Xavier Placer
Clarinadas
53 CLARINADAS. PARA ONDE VAMOS? Editoriais. Manifestos. Crise na Bolsa. Greves. Passeatas. Comícios. Ativistas de mil siglas na rua – PUA/UNE/UDN/CGT/PTB/PSD/PSB/PST/PC/LC/RL/ED/
IPES/CNTI/IBAD... Do outro lado rumores cada dia mais fortes: capitães-de-indústria rondando capitães-de-caserna. Este o saldo – fins de 63/início de 64 – do governo Goulart.
Arnóbio, agora colaborador só às quintas-feiras de Última Hora, escreveu um artigo – Reformas de Base, Sim: Paranoia. Não. Apelava em prol da causa, realismo, bom-senso. Era preciso a todo custo preservar a democracia, as forças poderosas estavam aí, perdida a liberdade, tudo estava perdido. Veementemente encerrava o escrito interpelando os dirigentes: onde punham a dialética de que tanto falavam, onde punham a cabeça fria e a responsabilidade?
O artigo, desta vez mais longo, nascera de sua crescente discordância de partidário, consciente e responsável, contra a insensatez dos métodos, pela previsão dos rumos. Quase um desabafo. Não contava muito que o publicassem, quis conferir.
E não se enganou. Aceitava o trabalho, porém com outro título e cortes. Como Arno não concordou numa coisa nem noutra, engavetaram-no. Que escrevesse outro! Indignado e ofendido, ele não deu resposta.
Desde os começos de março insistíamos que ele viajasse para Santa Rita e se resguardasse por lá até se definir ou clarear a situação. Minha mulher chegou a gracejar:
– Arno, não vá o Protásio se lembrar de suas antigas brincadeiras e vingar agora a querida sobrinha.
– Você está venenosa, Margarida. O Protásio não usa mais o 45, agora porta um 38.

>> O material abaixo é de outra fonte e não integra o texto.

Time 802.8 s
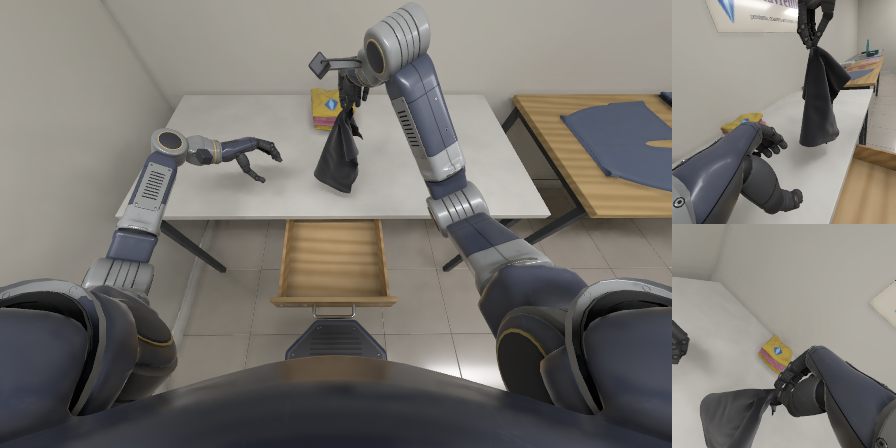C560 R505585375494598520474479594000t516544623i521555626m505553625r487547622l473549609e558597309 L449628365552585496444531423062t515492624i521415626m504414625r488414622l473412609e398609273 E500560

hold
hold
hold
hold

Disse-nos que um excelente amigo, Major Colares, do Centro de Informações do Exército, confidenciara-lhe que o prontuário o fichava como aluno indisciplinado no CPOR. Muito ligado a outro esquerdista, Seroa, suspeito de pertencerem à rede de apoio dos frades dominicanos para ajudar "procurados" a fugir do País.
Margarida: Esse, é o seu amigo do peito. Não puxa o revólver quando ouve a palavra cultura.
– Velho amigo. Me observou que eu entendia por que não o rasgara. Bem podia estar ele vigiado por algum "araponga".
A situação geral agravou-se, agravava-se cada dia.
O povo, ao sair pela manhã para o trabalho, não sabia se teria à tarde transporte para casa. Desordem, inquietação generalizada. As multinacionais exacerbadas com a lei de controle de remessa de lucros para o exterior. O alto escalão militar dividido.
Sexta-feira, 13 de março. O presidente da República em pessoa e esposa participam do comício das reformas, comício dos 200 mil, na Central do Brasil, frente ao palácio Duque de Caxias do Exército.
A exaltação dos oradores e as teses radicais estarrecem. A mídia em peso dá destaque, a caserna alvoroça-se ao crime de lesa-pátria. E agora?
Margarida: Arno, Arno, que espera você no Rio?
Achou que tanto ela como eu exagerávamos:
– Francamente, primos, vocês estão vendo fantasmas.
Margarida: Você está falando da boca pra fora, Arno. Vai embora pra Santa Rita, querido.
Marcha Deus-Pátria-Família. Marcha dos Cem Mil em resposta. Marinheiros no Rio, insuflados mais uma vez por um cabo que a imprensa posteriormente identificaria como provocador a serviço, amotinam-se.
E sobreveio o Golpe.
Madrugada de 31 de março. Um comandante em Juiz de Fora, antecipando-se a planos, joga impetuosamente a tropa na estrada União-Indústria. Os de cá marcham a engrossar, descem todos a montanha depois de um dia de confraternização: 1º de abril de 1964.
Só aí Arno nos deu ouvidos, partindo para Santa Rita levado por Uziel. Brinquei com ele:
– Olha o que diz o jornal deste 3 de abril, Jango exilou-se no Uruguai.
– Adeus. Eu vou pra mais perto...
Despedida de Margarida:
– Nem se aflija por lá tanto com o Golpe, Arno. Quando as generalas se saciarem, os maridos se aquietarão.
– Que assim seja. Vocês acompanhem aí o Seroa, não vá fazer agora uma das suas.